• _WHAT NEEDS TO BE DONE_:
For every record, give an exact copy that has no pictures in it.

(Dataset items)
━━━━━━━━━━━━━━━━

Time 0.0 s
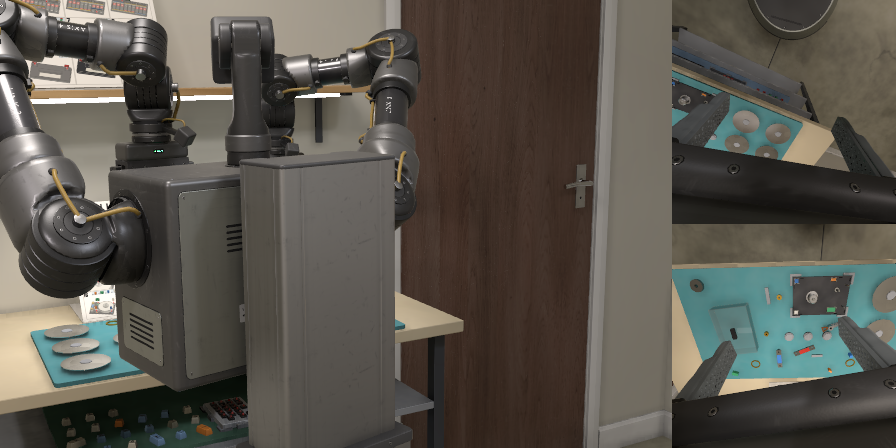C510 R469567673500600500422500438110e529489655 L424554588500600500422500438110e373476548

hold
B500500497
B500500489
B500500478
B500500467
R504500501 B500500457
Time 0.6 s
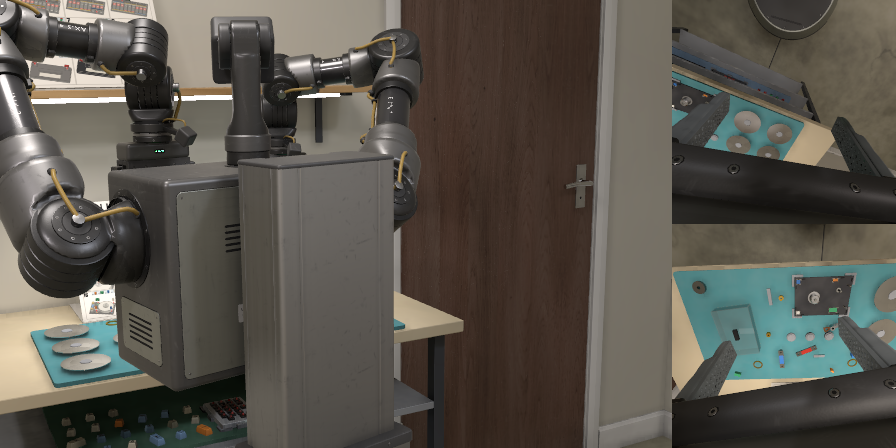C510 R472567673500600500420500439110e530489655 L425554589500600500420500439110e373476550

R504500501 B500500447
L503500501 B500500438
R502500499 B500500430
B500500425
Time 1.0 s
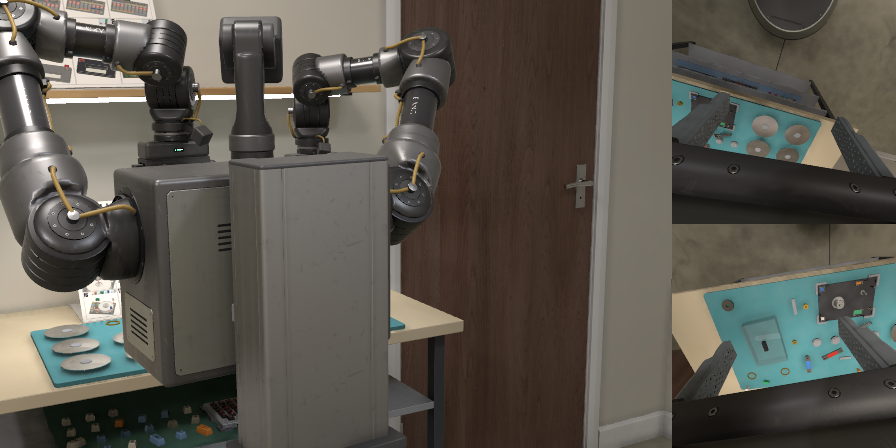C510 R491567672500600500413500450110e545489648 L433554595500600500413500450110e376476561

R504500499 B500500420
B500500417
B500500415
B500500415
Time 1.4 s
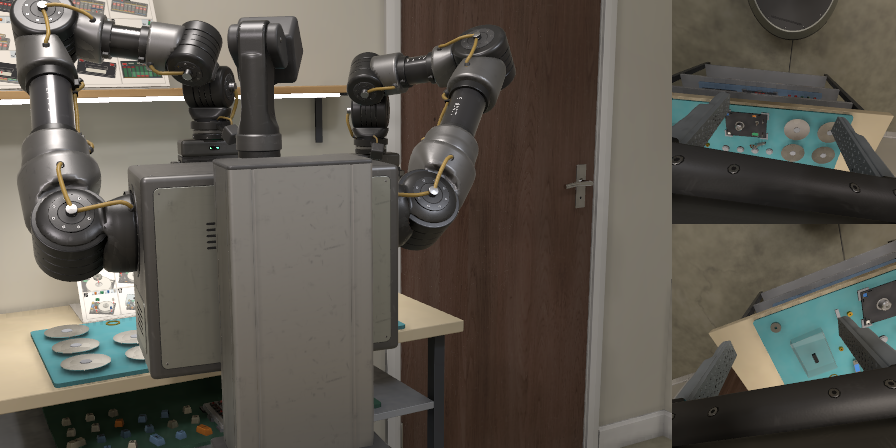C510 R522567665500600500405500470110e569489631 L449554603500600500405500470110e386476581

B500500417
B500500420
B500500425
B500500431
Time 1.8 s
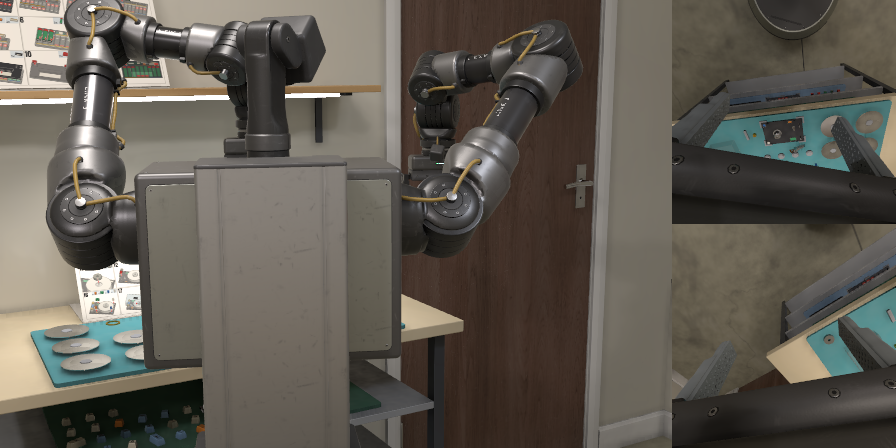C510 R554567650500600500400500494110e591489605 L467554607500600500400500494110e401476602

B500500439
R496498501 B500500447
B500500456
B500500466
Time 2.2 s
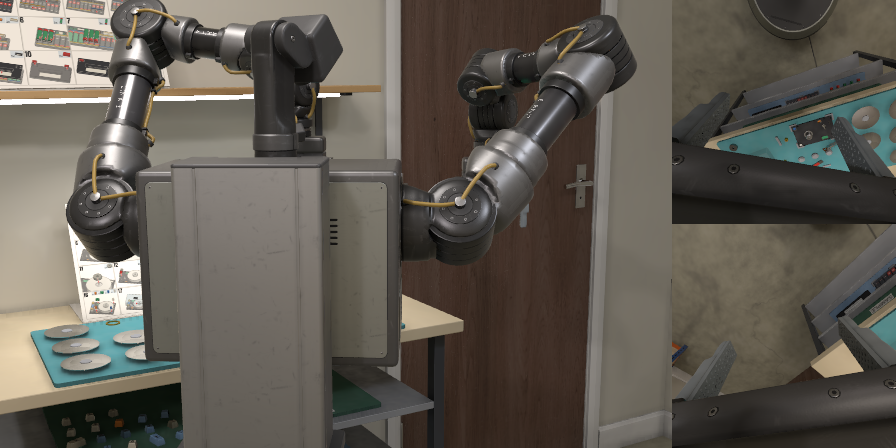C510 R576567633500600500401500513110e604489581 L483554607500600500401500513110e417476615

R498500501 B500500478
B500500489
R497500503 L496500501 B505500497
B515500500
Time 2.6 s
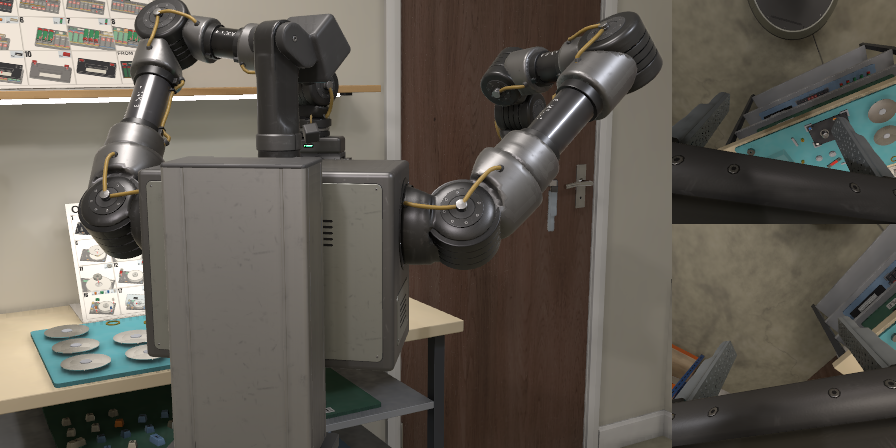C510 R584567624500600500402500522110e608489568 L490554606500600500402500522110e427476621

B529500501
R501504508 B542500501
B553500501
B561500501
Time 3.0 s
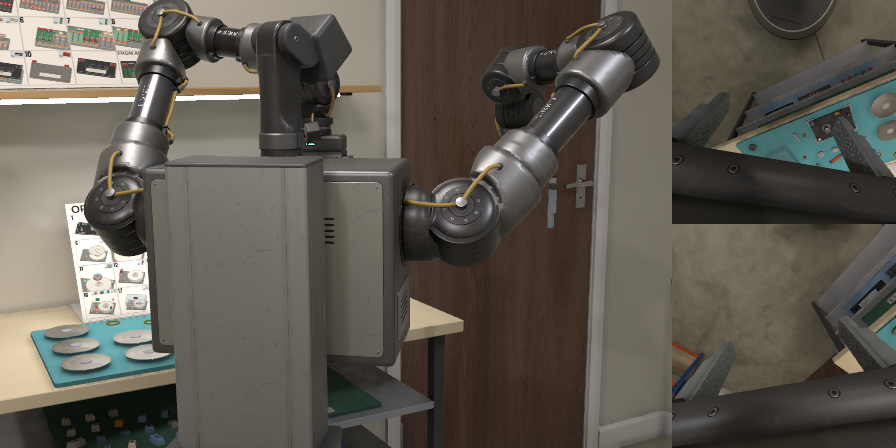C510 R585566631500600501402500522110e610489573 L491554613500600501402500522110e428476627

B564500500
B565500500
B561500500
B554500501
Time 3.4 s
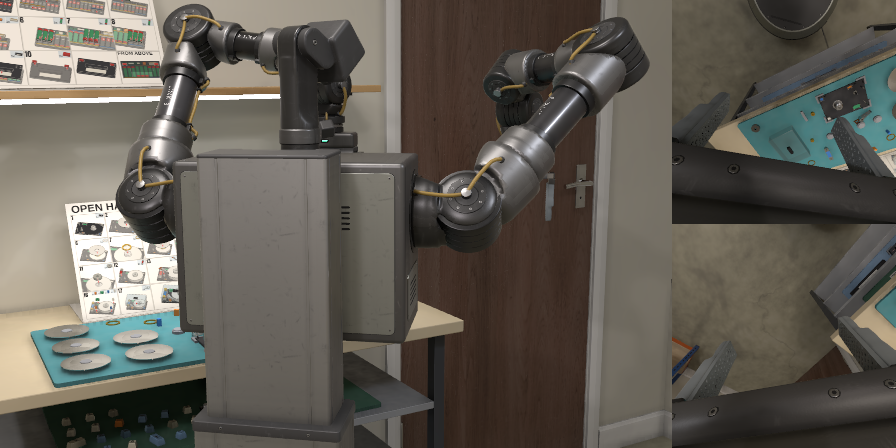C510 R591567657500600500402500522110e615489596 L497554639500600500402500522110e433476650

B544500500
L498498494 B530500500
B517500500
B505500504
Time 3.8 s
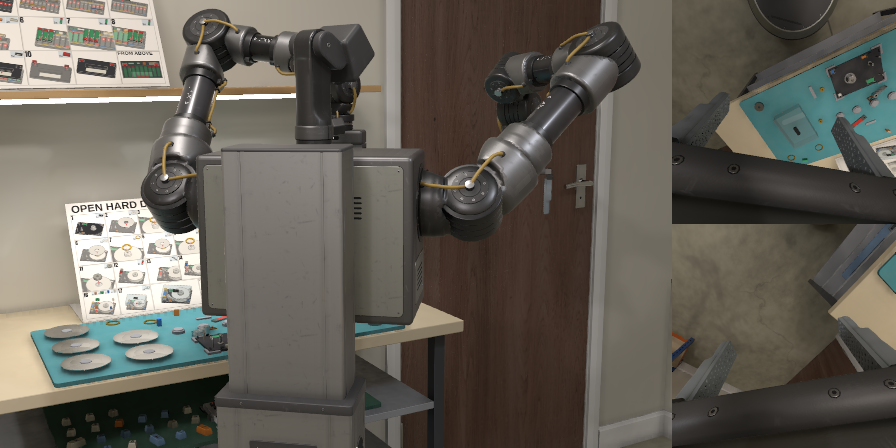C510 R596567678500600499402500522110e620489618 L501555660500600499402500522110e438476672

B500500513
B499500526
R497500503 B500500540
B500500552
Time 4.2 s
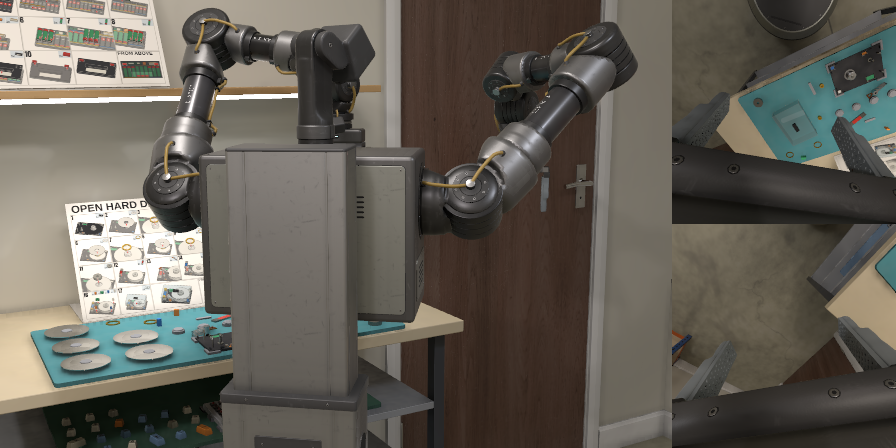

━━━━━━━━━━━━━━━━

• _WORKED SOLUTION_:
Time 0.0 s
C510 R469567673500600500422500438110e529489655 L424554588500600500422500438110e373476548

hold
B500500497
B500500489
B500500478
B500500467
R504500501 B500500457
Time 0.6 s
C510 R472567673500600500420500439110e530489655 L425554589500600500420500439110e373476550

R504500501 B500500447
L503500501 B500500438
R502500499 B500500430
B500500425
Time 1.0 s
C510 R491567672500600500413500450110e545489648 L433554595500600500413500450110e376476561

R504500499 B500500420
B500500417
B500500415
B500500415
Time 1.4 s
C510 R522567665500600500405500470110e569489631 L449554603500600500405500470110e386476581

B500500417
B500500420
B500500425
B500500431
Time 1.8 s
C510 R554567650500600500400500494110e591489605 L467554607500600500400500494110e401476602

B500500439
R496498501 B500500447
B500500456
B500500466
Time 2.2 s
C510 R576567633500600500401500513110e604489581 L483554607500600500401500513110e417476615

R498500501 B500500478
B500500489
R497500503 L496500501 B505500497
B515500500
Time 2.6 s
C510 R584567624500600500402500522110e608489568 L490554606500600500402500522110e427476621

B529500501
R501504508 B542500501
B553500501
B561500501
Time 3.0 s
C510 R585566631500600501402500522110e610489573 L491554613500600501402500522110e428476627

B564500500
B565500500
B561500500
B554500501
Time 3.4 s
C510 R591567657500600500402500522110e615489596 L497554639500600500402500522110e433476650

B544500500
L498498494 B530500500
B517500500
B505500504
Time 3.8 s
C510 R596567678500600499402500522110e620489618 L501555660500600499402500522110e438476672

B500500513
B499500526
R497500503 B500500540
B500500552
Time 4.2 s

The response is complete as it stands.